No obstante, algo distinto sucede hoy en el claro. El manzano que casi nunca florece, aparece luminoso, lleno de pequeños frutos, no más grandes que una ciruela. También hay muchas manzanitas caídas entre las hojas del suelo. Nos sentamos en las piedras y cogemos un par de frutas.

   - ¡Tenías razón! también aquí hay manzanas.

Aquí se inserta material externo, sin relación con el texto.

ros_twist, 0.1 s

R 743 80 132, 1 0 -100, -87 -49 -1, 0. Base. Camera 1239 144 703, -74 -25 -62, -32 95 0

Aunque están algo ácidas -protesta, mientras juega a saltar de piedra a piedra.

Muerdo una de las manzanas. Está muy ácida, sí, no debe haber recibido mucho sol. Quizá si el manzano estuviera en el pueblo ...
   - ¡Fernando! hemos de irnos. Pero lleva unas manzanas y le diremos a tu padre que las plante, a ver si nace algún árbol en el pueblo.
   - ¡Vale! -el chaval sonríe y yo creo que también al verle. Los dos tenemos ahora una tarea común, aunque sólo sea la de hacer crecer un manzano.

Cuando bajamos el sol se refleja ya contra el rosetón del convento. Casi nadie ha estado allí, pero dicen que desde lo alto de la torre, en los días claros, se ve Segovia. Y también he oído que el reflejo del atardecer en el rosetón se ve desde aún más allá. Leyendas de monjes, seguramente.